After the Romanian Revolution of 1989, he was a founding member of the Civic Alliance (AC) in November 1990, and, after July 1991, began a political career as leader of the minor Civic Alliance Party (PAC), a group that had split from the Alliance to pursue a more political activism, being its candidate for presidency in the 1992 elections; Manolescu subsequently represented the party in the Senate. In 1993 Nicolae Manolescu was a leader of a short lived PNL, a Romanian political party which in 1998 had merged with the National Liberal Party (PNL). Prior to its merger, Manolescu was its leader during the 1996 Romanian general election; as the party's presidential candidate, he finished ninth with 0.7% of the vote. Until 2000, he was a member of the PNL National Council, when he resigned from this position and retreated from political life.

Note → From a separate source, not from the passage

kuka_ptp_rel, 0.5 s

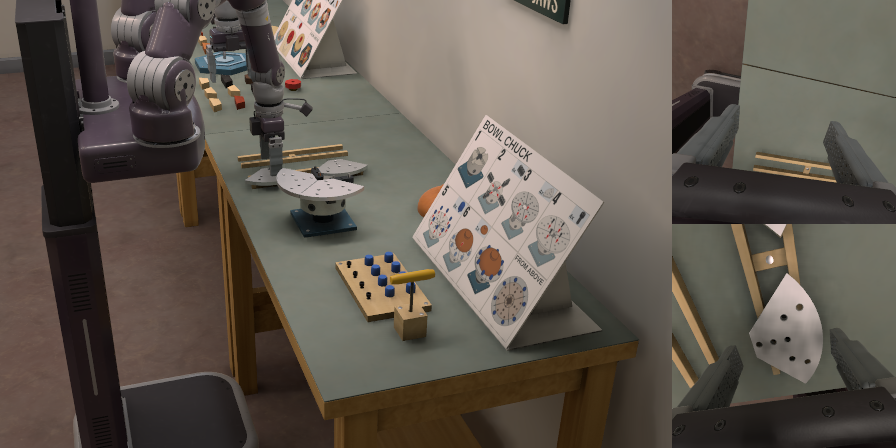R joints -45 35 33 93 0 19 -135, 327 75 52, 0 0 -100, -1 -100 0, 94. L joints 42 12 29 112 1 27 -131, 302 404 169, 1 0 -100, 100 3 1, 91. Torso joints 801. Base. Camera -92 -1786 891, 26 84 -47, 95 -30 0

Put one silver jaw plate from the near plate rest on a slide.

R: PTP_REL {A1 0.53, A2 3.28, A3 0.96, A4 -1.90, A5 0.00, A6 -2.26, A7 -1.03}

Manolescu published over 40 volumes on Romanian literature, the most acclaimed being A Critical History of Romanian Literature (vol.1) and a history of Romanian novels, entitled Arca lui Noe. His distinction between "doric", "ionic", and "corinthic" novels originated in the traditional orders of the columns of Ancient Greek temples, and covers the distinction between realistic, psychological first person narratives and contemporary, postmodern novels. As an editor of România Literară literary magazine, he reached a record in reviewing books for almost 30 years. He was also the host of the popular Profesiunea mea, cultura ("My Profession Is Culture"), a talk show on cultural matters, aired by Pro TV between 1998 and 2001.

Manolescu was a professor at the University of Bucharest, from which he received a Ph.D. in Letters. He was the President of the Romanian Writers' Union, and was designated the Romanian ambassador to UNESCO in 2006.

In December 2000, he was awarded by the President of Romania the National Order of Faithful Service, Grand Cross rank, and in December 2008, the Order of the Star of Romania, Grand Cross rank.

Manolescu died at the Elias Hospital in Bucharest, on 23 March 2024, aged 84.